Changement d’assurance de prêt en cas de sinistre : ce que la loi autorise réellement
Depuis l’entrée en vigueur de la loi Lemoine en 2022, le marché de l’assurance emprunteur a connu une libéralisation inédite. La possibilité de résilier son contrat à tout moment, sans frais ni pénalités, est devenue un levier puissant pour les emprunteurs souhaitant optimiser le coût total de leur crédit immobilier. Pourtant, une zone d’ombre persiste dans l’esprit de nombreux assurés : est-il possible de changer d’assurance lorsqu’un sinistre — tel qu’un arrêt de travail, une invalidité ou une incapacité — est déjà en cours ?
La distinction entre résiliation et substitution
Pour comprendre les enjeux, il est crucial de distinguer deux procédures juridiques souvent confondues par les emprunteurs. La résiliation simple consiste à mettre fin à un contrat sans souscrire de remplacement immédiat. À l’inverse, la substitution d’assurance implique le remplacement du contrat actuel par une nouvelle offre présentant des garanties équivalentes.
Si la résiliation pure et simple est généralement impossible dès lors qu’un sinistre a été déclaré — conformément au principe de la mutualisation des risques qui interdit de “quitter le navire” une fois que le risque s’est réalisé —, la substitution reste une option techniquement ouverte. Toutefois, la réalité opérationnelle est bien plus complexe que la théorie juridique.
L’obstacle majeur : l’acceptation par le nouvel assureur
Si la loi autorise la substitution à tout moment, elle ne contraint pas un nouvel assureur à accepter votre dossier. Lorsqu’un sinistre est en cours (arrêt maladie, invalidité), le profil de l’emprunteur est considéré comme présentant un risque aggravé de santé.

Pour souscrire une nouvelle police, vous devrez remplir un nouveau questionnaire de santé.

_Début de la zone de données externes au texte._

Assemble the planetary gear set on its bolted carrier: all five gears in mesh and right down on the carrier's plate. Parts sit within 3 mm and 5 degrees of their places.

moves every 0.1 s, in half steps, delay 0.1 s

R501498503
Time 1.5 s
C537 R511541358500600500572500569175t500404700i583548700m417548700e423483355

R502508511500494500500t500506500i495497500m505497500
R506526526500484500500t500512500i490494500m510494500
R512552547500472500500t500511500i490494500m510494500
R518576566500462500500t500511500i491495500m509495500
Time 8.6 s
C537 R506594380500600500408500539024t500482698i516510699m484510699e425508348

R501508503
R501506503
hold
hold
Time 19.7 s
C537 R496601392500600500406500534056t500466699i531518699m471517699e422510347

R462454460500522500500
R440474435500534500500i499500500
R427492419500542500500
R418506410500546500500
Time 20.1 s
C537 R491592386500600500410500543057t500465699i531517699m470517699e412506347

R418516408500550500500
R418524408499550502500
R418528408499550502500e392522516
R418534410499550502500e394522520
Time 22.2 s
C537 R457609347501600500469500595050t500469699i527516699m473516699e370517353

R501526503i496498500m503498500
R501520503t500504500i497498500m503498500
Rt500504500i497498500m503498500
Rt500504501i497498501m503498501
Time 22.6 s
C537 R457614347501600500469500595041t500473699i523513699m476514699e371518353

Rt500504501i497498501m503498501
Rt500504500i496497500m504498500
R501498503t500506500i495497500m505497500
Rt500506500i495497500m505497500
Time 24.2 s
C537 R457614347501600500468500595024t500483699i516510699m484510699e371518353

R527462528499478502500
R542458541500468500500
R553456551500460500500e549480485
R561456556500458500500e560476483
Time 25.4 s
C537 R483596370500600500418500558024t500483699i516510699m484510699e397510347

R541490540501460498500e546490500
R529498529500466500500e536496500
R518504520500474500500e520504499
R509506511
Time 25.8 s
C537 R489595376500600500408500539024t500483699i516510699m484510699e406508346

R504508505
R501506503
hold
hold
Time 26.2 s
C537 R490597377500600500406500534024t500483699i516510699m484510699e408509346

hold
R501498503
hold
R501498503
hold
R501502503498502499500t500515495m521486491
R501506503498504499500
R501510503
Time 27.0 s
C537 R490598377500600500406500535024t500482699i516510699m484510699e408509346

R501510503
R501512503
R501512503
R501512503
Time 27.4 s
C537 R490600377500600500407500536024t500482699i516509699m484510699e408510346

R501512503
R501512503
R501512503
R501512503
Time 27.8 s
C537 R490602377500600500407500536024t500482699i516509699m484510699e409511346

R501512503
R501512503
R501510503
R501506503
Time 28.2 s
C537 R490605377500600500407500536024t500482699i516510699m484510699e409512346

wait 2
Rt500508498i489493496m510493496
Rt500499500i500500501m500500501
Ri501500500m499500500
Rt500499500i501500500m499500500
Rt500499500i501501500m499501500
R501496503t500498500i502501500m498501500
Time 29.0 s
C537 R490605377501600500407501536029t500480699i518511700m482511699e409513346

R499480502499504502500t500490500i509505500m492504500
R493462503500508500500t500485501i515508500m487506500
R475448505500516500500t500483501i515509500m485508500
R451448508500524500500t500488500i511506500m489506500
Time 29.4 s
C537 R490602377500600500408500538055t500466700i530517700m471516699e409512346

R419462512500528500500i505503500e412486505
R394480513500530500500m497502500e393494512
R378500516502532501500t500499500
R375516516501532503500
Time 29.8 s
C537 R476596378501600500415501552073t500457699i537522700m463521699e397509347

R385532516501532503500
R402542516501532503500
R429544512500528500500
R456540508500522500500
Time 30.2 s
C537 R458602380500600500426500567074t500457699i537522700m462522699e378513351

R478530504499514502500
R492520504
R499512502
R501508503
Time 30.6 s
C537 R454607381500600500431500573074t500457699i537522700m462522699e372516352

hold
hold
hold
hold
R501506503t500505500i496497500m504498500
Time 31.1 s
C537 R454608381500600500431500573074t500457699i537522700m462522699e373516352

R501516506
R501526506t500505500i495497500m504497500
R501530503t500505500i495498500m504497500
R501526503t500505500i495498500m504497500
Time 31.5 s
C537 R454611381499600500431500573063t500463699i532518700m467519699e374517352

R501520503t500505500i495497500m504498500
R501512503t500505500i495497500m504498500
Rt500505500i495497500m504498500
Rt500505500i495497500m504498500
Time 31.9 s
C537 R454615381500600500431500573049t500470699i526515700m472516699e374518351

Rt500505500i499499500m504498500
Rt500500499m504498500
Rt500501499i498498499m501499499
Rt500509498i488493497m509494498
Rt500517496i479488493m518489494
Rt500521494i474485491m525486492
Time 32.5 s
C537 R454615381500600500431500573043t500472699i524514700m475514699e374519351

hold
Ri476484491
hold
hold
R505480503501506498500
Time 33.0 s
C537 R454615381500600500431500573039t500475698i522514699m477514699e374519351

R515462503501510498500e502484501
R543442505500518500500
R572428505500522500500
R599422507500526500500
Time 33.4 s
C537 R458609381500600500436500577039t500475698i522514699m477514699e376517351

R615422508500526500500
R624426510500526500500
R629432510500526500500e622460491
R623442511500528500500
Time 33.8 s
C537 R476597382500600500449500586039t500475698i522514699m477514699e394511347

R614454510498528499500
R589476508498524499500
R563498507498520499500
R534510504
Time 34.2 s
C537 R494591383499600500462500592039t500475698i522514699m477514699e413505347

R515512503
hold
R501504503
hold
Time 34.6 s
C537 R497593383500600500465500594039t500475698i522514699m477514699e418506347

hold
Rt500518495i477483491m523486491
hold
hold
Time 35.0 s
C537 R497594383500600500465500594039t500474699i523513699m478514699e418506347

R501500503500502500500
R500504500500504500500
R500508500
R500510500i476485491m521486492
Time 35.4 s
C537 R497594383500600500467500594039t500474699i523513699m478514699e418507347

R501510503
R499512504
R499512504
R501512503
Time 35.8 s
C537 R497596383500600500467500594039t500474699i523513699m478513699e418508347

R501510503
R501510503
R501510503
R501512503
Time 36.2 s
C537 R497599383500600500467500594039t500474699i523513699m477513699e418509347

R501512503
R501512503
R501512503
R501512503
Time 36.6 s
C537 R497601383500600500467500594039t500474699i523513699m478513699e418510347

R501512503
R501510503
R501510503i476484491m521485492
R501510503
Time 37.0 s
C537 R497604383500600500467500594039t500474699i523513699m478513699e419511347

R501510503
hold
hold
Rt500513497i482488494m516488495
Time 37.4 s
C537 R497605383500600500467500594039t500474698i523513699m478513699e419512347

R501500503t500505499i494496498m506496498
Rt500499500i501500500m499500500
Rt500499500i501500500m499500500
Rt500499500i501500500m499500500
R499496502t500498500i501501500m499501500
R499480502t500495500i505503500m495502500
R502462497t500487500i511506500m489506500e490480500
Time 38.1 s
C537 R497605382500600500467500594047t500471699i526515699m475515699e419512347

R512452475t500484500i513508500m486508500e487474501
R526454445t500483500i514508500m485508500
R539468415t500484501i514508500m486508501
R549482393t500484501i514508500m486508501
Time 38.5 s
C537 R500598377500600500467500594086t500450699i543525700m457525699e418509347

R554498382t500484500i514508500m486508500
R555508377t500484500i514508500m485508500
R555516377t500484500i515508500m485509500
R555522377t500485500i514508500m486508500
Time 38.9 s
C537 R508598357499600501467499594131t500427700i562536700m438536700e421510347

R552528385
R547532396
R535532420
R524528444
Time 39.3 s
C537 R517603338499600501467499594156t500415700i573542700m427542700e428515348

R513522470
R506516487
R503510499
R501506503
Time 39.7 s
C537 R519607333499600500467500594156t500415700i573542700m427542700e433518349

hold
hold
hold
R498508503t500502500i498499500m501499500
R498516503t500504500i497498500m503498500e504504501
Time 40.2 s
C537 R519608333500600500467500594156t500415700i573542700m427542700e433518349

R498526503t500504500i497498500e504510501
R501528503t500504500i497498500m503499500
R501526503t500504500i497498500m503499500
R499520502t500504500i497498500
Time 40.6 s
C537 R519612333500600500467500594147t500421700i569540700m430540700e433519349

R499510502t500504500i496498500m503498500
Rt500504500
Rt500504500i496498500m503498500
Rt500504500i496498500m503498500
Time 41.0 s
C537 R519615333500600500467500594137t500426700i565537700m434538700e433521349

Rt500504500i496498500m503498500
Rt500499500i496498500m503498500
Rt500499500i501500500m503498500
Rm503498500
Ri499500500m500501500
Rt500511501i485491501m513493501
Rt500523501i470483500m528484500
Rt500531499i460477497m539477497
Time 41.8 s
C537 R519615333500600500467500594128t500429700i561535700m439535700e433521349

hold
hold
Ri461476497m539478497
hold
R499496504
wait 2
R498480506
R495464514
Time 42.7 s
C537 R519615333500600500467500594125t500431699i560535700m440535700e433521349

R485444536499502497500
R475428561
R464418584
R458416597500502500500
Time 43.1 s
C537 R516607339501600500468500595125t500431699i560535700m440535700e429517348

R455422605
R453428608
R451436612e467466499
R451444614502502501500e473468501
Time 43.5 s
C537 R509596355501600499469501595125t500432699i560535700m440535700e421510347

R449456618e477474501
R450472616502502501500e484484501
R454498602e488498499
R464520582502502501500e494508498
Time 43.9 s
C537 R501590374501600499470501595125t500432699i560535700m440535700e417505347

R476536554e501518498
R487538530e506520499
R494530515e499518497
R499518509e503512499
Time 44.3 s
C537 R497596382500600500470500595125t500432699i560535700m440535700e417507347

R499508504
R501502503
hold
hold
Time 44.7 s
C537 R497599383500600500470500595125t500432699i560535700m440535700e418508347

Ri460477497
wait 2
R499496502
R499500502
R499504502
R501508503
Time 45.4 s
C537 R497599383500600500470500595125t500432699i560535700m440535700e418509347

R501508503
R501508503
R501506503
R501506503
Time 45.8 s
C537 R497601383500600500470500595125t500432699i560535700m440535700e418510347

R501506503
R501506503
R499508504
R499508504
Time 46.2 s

Bien que la loi Lemoine ait supprimé ce questionnaire pour les prêts inférieurs à 200 000 euros (sous conditions d’échéance avant les 60 ans de l’emprunteur), le contexte d’un sinistre en cours modifie la donne :
- Évaluation médicale : L’assureur examinera la nature de votre pathologie, le pronostic de reprise, les traitements en cours et le risque de rechute.
- Refus de couverture : Il est fréquent que les compagnies d’assurance refusent de reprendre un risque déjà déclaré, car le coût potentiel des prestations dépasse la prime annuelle perçue.
- Surprimes et exclusions : Si le dossier est accepté, il est fort probable que l’assureur applique des surprimes importantes ou exclue spécifiquement la pathologie liée au sinistre en cours.
Le rôle de la banque et l’équivalence des garanties
La banque, en tant que prêteur, n’a pas le pouvoir d’interdire un changement d’assurance, à condition que le nouveau contrat respecte le principe d’équivalence des garanties. Elle doit motiver tout refus par écrit sous 10 jours ouvrés, en se basant exclusivement sur les critères de garanties définis dans sa fiche standardisée d’information (FSI).
En revanche, la banque ne peut pas s’opposer à une substitution pour des raisons commerciales ou parce que le contrat externe est moins onéreux. Si vous parvenez à trouver un assureur qui accepte de vous couvrir malgré votre sinistre en cours, la banque ne pourra pas bloquer la transition tant que les garanties sont identiques.
Que faire en cas de difficulté ?
Si votre état de santé rend la souscription d’un nouveau contrat difficile, n’oubliez pas l’existence de la convention AERAS (s’Assurer et Emprunter avec un Risque Aggravé de Santé). Ce dispositif a été conçu pour faciliter l’accès à l’assurance des personnes présentant des problèmes de santé graves. Bien qu’elle ne garantisse pas une acceptation automatique, elle permet une étude approfondie de votre dossier par des experts médicaux spécialisés.

Points clés à retenir :
- La règle d’or : On ne résilie pas une assurance qui vous indemnise déjà.
- La substitution : Elle est légalement possible, mais dépend entièrement de l’acceptation de l’assureur.
- Le risque de santé : Un sinistre en cours est un frein majeur à la souscription d’une nouvelle offre.
- L’équivalence : La banque ne peut refuser votre nouveau contrat que si les garanties sont inférieures à celles du contrat actuel.
En conclusion, si la loi Lemoine a considérablement ouvert le marché, le changement d’assurance en période de sinistre reste une manœuvre délicate. Avant d’engager toute démarche, il est impératif de comparer les contrats et de consulter votre assureur actuel pour bien comprendre les modalités de votre prise en charge. Dans bien des cas, le contrat d’assurance bancaire, malgré son coût souvent élevé, reste le plus protecteur face à une pathologie déclarée.